Status Pendamping Desa nantinya akan terkait erat dengan Undang Undang Aparatur Sipil Negara (UU ASN) yang juga sudah disahkan oleh DPR RI. Di dalam UU ASN pasal 6 disebutkan selain PNS ada yang disebut dengan Pegawai Pemerintah dengan Perjanjian Kerja (PPPK) yaitu warga negara Indonesia yang memenuhi syarat tertentu, yang diangkat berdasarkan perjanjian kerja untuk jangka waktu tertentu dalam rangka melaksanakan tugas pemerintahan.
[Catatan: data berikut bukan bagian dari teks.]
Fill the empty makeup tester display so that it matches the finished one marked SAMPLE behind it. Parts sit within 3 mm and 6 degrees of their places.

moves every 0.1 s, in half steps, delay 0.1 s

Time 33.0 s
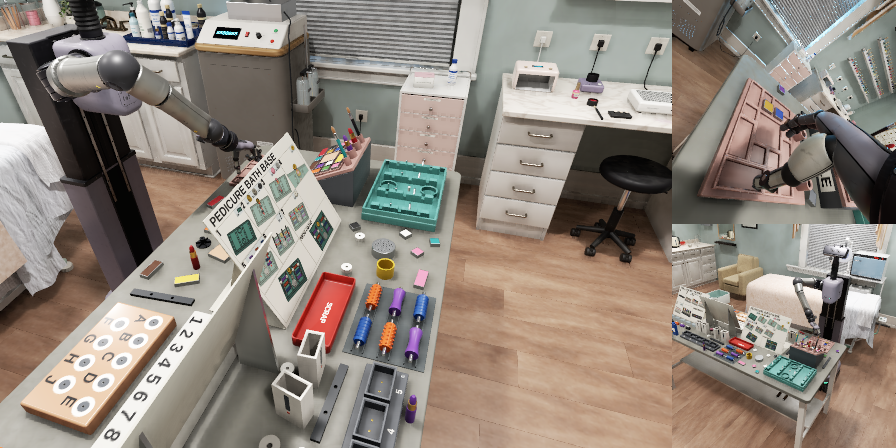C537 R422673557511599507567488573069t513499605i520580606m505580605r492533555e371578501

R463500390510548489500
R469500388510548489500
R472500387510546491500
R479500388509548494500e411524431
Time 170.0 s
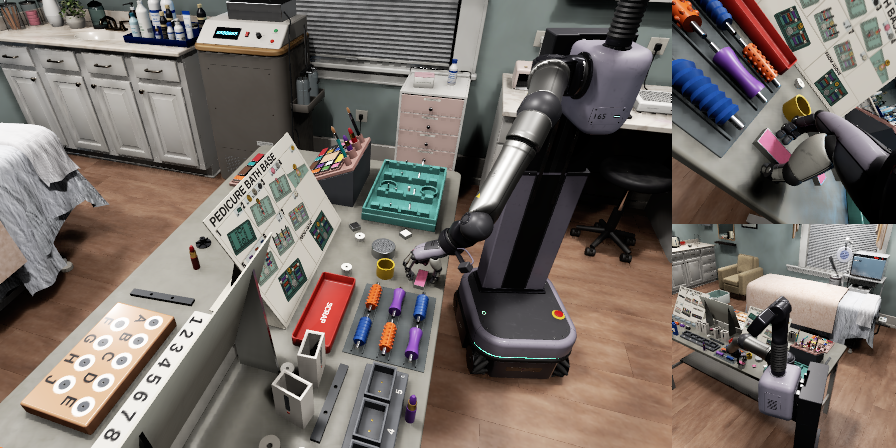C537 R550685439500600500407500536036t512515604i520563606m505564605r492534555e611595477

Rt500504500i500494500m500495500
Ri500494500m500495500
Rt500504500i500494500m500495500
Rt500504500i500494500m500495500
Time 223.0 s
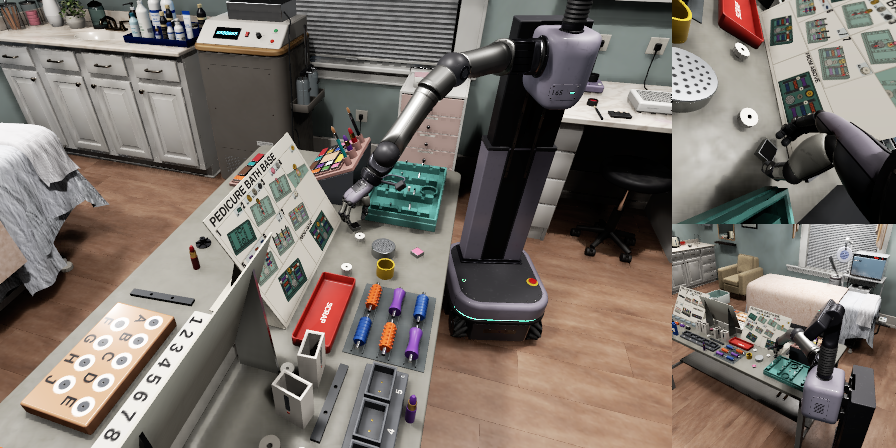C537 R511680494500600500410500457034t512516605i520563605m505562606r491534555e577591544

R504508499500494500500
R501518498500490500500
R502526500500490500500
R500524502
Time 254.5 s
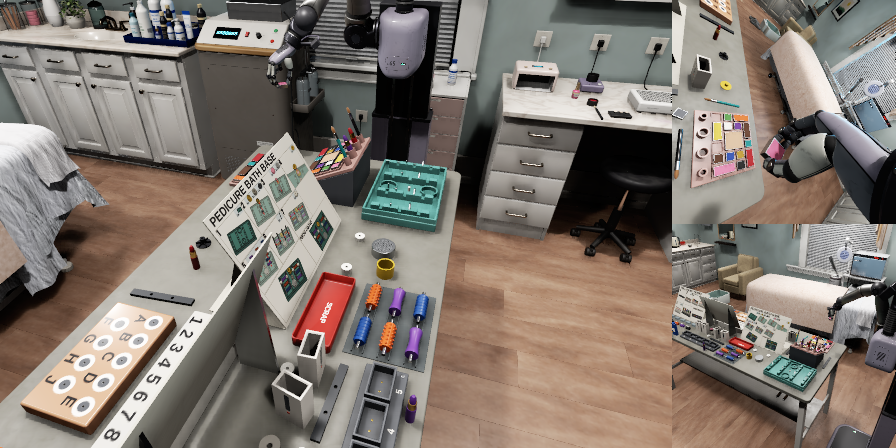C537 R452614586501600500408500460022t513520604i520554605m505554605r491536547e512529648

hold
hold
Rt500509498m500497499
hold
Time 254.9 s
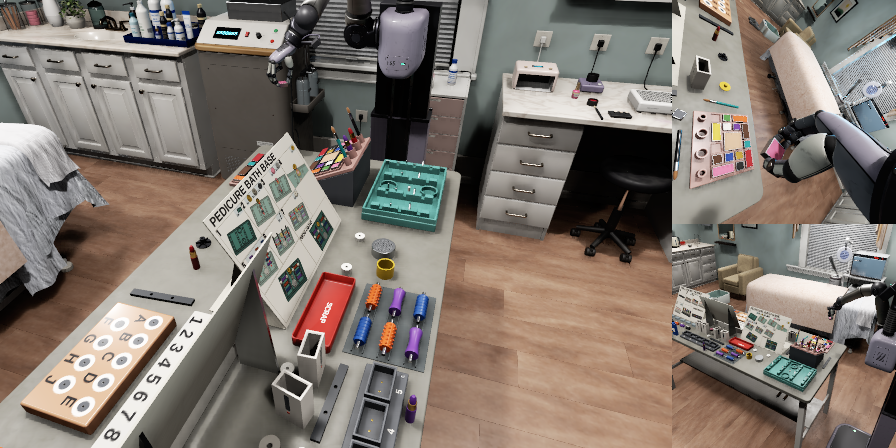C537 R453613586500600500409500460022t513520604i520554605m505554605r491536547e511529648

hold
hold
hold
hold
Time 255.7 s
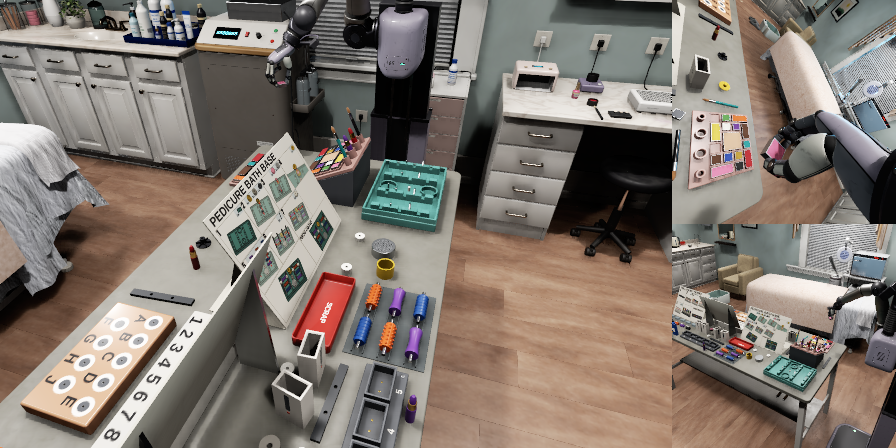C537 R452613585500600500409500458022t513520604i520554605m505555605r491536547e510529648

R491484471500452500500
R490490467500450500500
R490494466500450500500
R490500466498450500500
Pada pasal 18 ayat (2) UU ASN disebutkan tentang jabatan fungsional keahlian yang meliputi : ahli utama, ahli madya, ahli muda dan ahli pertama, sedangkan jabatan fungsional ketrampilan diatur di pasal 18 ayat (3) yang meliputi : penyelia, mahir, trampil, pemula. Jika melihat UU ASN tersebut maka sertifikasi fasilitator yang saat ini gencar dipromosikan oleh Lembaga Sertifikasi Profesi (LSP) Fasilitator Pemberdayaan Masyarakat (FPM) menjadi pas dan sinergis dengan kebutuhan Pendamping Desa nantinya. Perlu perjuangan agar profesi Pemberdaya Masyarakat diakui sejajar dengan profesi lainnya dan bisa menjadi profesi yang berkelanjutan….semoga.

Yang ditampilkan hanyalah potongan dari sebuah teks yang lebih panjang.